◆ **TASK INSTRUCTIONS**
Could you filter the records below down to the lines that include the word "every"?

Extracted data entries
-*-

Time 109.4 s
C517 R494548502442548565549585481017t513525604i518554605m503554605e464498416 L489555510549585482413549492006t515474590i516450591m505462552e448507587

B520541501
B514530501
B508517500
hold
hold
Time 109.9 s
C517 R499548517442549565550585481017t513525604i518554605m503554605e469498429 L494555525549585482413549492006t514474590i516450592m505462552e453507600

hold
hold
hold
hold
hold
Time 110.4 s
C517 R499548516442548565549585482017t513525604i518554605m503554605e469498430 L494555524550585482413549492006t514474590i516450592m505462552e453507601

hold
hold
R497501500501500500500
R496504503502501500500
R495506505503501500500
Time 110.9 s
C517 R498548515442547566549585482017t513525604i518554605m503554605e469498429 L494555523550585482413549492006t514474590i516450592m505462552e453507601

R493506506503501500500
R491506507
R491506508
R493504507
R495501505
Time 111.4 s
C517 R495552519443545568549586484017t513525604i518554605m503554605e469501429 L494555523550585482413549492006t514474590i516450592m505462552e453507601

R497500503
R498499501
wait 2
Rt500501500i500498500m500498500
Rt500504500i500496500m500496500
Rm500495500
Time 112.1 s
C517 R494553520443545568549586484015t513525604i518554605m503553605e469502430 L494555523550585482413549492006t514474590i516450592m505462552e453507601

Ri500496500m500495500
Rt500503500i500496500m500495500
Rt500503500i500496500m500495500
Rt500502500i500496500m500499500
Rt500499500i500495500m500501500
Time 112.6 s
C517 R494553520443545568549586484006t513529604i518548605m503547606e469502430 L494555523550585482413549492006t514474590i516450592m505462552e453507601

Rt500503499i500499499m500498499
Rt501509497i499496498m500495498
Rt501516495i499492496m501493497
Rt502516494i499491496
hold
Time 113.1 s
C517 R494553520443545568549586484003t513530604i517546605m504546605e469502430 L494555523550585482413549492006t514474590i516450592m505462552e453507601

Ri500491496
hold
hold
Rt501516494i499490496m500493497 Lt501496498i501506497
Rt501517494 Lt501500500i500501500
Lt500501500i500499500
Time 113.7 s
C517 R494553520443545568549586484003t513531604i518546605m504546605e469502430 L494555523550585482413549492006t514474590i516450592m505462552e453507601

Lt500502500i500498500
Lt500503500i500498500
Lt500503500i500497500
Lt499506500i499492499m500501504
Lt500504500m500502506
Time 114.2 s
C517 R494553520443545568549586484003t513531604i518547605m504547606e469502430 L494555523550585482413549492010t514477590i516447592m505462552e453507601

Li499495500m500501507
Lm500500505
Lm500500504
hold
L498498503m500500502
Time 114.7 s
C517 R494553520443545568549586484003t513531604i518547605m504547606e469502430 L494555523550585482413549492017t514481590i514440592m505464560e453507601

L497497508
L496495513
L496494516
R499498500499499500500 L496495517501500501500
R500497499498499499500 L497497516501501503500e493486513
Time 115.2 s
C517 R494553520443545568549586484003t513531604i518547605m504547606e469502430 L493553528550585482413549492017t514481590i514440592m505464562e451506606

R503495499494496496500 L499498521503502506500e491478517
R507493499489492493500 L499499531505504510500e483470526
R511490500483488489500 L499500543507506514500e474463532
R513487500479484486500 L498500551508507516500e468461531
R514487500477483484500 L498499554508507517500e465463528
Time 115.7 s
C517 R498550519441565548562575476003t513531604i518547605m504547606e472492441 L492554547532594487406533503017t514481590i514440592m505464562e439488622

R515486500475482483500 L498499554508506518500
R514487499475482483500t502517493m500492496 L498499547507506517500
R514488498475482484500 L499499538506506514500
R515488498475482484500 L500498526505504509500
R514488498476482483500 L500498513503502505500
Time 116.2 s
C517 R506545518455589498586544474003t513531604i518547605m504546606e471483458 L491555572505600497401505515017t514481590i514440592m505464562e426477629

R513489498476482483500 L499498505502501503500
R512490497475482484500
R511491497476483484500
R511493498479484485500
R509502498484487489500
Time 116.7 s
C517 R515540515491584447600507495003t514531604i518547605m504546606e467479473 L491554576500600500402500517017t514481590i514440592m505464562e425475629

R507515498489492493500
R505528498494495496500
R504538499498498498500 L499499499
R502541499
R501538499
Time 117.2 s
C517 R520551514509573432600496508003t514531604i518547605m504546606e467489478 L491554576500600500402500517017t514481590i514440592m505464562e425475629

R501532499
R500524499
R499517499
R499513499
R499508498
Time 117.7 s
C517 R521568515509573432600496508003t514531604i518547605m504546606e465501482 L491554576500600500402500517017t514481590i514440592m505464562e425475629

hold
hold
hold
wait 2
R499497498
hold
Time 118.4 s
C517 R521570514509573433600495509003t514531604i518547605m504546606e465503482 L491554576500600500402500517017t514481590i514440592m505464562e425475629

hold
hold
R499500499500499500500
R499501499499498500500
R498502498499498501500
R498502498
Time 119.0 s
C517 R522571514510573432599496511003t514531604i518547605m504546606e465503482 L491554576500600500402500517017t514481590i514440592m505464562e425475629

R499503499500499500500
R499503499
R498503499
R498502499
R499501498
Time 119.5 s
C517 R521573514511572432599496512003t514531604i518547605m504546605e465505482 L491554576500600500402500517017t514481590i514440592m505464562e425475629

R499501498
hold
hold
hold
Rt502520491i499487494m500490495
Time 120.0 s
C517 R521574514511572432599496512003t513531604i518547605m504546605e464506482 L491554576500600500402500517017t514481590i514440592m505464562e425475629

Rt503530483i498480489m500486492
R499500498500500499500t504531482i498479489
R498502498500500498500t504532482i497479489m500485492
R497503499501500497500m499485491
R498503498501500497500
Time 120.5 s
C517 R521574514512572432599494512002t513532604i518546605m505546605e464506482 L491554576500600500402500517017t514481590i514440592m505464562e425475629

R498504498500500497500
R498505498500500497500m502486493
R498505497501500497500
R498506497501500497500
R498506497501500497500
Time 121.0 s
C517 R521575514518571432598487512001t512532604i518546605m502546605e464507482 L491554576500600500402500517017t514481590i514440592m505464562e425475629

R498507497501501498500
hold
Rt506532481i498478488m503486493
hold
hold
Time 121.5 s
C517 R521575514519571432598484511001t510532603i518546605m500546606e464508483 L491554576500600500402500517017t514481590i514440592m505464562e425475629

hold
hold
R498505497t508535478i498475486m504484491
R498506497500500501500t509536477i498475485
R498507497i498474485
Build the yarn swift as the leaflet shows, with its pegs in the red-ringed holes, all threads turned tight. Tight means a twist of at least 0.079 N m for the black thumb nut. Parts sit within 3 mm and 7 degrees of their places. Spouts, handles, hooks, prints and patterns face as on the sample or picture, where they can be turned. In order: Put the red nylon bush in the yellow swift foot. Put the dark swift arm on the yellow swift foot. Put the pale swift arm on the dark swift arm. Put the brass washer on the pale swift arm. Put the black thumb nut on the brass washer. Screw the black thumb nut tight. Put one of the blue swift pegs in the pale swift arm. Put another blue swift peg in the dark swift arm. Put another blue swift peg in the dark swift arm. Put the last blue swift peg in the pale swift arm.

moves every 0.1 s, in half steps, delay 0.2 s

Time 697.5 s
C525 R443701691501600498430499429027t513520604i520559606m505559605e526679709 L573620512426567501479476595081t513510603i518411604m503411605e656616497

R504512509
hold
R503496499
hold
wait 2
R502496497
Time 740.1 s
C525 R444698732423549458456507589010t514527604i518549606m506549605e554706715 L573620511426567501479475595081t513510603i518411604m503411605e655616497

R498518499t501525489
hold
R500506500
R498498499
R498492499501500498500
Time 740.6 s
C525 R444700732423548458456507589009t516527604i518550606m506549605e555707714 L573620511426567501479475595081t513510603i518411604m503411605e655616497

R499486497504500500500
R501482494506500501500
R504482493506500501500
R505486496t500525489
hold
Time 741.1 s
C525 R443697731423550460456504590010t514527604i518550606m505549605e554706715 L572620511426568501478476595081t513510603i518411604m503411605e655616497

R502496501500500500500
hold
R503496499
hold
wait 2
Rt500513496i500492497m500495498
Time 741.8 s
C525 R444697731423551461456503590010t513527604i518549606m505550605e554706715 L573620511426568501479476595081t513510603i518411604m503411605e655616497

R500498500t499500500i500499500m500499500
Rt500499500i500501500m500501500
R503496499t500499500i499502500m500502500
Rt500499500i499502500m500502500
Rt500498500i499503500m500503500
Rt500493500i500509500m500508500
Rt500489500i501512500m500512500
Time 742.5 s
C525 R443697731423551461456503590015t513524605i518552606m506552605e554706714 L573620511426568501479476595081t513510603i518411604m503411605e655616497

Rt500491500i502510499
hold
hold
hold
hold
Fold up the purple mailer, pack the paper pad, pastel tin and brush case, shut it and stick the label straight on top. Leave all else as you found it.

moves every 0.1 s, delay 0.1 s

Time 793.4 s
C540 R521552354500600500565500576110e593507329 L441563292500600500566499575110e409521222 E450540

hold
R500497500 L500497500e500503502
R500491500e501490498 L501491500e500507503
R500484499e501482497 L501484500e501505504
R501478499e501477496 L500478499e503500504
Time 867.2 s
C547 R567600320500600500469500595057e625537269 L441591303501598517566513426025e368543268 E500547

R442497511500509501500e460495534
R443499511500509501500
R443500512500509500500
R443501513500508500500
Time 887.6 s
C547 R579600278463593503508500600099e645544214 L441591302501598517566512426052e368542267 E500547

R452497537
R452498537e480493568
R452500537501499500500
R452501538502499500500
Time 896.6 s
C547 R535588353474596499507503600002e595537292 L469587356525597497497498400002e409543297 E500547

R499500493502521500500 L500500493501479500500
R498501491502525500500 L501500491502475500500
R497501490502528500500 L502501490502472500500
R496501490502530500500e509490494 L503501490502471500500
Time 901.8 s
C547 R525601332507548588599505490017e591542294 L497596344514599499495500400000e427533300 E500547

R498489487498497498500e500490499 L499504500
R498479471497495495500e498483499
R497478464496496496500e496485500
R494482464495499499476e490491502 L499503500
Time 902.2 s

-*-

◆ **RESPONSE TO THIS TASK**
moves every 0.1 s, in half steps, delay 0.2 s
moves every 0.1 s, delay 0.1 s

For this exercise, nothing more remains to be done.